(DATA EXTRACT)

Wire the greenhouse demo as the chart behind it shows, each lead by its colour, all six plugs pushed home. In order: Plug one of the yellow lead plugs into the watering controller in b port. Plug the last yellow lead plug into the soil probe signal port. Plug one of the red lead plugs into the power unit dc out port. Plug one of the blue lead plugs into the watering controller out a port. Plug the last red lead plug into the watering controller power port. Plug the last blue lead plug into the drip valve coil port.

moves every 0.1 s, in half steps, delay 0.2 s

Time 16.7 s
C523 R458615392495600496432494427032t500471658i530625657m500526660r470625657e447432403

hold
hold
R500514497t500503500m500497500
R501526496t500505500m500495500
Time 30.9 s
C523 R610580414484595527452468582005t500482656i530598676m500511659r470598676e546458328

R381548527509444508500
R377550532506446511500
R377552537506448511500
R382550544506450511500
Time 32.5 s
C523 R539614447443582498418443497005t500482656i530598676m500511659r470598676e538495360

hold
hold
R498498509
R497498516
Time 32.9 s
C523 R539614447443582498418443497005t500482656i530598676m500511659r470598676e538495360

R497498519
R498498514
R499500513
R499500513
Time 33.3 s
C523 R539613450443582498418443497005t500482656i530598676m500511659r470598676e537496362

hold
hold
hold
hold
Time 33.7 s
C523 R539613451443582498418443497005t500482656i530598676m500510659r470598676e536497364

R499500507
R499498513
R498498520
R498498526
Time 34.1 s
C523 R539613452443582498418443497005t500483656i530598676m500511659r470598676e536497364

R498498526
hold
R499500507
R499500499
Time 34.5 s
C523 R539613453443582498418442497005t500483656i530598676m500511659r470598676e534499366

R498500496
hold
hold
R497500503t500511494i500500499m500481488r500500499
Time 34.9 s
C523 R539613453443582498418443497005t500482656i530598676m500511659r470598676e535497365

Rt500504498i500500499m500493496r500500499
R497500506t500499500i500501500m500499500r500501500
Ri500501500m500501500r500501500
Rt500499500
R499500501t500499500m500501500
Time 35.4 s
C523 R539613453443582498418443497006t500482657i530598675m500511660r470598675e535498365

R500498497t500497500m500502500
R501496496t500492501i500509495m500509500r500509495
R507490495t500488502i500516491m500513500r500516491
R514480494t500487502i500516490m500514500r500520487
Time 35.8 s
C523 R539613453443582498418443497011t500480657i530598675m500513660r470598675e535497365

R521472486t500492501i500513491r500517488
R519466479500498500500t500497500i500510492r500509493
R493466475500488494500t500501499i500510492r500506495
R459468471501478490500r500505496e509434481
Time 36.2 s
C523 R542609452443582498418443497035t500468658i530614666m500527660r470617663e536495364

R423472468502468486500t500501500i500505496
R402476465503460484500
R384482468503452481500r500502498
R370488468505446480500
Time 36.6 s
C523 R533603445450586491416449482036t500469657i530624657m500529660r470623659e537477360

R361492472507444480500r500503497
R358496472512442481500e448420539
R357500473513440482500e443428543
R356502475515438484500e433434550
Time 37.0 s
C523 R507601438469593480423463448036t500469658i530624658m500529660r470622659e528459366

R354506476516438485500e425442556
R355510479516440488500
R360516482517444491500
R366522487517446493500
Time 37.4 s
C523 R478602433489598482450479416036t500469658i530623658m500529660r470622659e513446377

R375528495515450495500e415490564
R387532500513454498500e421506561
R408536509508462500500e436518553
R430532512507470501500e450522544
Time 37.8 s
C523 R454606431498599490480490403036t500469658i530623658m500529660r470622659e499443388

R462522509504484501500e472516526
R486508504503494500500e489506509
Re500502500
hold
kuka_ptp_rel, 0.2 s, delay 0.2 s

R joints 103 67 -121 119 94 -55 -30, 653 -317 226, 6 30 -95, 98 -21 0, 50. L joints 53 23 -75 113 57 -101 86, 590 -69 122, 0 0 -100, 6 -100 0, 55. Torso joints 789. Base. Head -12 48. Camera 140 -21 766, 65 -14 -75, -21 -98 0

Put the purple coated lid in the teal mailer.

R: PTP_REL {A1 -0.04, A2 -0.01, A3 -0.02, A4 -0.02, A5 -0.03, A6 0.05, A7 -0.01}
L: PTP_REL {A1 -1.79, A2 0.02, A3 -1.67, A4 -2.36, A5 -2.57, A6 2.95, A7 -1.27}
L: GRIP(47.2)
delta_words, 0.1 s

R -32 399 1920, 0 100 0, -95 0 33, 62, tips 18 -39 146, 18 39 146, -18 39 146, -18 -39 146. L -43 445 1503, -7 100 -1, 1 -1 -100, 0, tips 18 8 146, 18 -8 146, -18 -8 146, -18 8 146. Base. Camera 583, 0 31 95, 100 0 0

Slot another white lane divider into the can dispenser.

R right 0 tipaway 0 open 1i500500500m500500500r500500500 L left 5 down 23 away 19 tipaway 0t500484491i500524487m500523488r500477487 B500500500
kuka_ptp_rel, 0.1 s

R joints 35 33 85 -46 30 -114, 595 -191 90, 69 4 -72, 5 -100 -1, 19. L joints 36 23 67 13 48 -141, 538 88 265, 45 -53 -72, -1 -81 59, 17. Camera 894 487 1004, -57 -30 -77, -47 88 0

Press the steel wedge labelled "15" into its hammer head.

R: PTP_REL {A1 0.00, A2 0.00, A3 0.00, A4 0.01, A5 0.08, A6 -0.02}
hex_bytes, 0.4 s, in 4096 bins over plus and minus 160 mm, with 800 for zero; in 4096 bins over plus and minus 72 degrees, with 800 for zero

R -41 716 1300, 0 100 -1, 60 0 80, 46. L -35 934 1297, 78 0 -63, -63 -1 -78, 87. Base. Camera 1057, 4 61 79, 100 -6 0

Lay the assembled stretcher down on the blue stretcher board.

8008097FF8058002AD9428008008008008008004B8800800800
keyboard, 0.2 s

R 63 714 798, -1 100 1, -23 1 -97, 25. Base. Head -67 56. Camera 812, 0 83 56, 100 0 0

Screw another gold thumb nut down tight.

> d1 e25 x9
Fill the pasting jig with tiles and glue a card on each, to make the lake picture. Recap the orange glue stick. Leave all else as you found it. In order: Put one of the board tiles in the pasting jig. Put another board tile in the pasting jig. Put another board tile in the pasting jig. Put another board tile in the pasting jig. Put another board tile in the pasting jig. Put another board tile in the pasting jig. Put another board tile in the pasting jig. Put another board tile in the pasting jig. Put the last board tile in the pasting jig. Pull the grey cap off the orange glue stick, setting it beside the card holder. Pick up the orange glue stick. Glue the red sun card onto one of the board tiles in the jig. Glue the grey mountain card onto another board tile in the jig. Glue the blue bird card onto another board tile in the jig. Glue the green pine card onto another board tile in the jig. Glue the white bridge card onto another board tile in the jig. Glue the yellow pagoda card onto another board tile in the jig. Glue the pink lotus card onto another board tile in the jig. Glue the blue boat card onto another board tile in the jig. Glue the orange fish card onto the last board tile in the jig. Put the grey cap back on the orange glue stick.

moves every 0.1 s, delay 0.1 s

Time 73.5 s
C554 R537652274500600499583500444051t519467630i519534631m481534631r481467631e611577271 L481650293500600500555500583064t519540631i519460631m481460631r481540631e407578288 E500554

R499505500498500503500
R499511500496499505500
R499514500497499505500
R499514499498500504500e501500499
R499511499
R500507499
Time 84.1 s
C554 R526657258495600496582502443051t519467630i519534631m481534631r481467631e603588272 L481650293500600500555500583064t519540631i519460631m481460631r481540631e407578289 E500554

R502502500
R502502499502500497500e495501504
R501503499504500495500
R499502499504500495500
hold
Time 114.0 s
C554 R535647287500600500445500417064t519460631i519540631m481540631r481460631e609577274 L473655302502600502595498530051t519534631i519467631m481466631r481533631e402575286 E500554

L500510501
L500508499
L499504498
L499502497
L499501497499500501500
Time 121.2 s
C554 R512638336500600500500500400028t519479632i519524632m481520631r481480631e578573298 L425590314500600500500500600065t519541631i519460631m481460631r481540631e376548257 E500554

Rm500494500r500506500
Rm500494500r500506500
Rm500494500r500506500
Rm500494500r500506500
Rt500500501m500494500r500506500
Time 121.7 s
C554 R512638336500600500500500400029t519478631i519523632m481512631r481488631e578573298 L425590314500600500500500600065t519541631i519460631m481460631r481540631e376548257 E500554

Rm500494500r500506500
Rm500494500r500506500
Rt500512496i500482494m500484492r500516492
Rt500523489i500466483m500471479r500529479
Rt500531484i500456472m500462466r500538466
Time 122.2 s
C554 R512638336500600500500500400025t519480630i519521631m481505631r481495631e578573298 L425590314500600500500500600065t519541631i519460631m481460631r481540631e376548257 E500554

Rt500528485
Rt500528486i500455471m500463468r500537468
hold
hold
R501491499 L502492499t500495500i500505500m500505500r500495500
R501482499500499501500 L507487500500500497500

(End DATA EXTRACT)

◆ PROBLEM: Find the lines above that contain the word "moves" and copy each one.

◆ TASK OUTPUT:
moves every 0.1 s, in half steps, delay 0.2 s
moves every 0.1 s, delay 0.1 s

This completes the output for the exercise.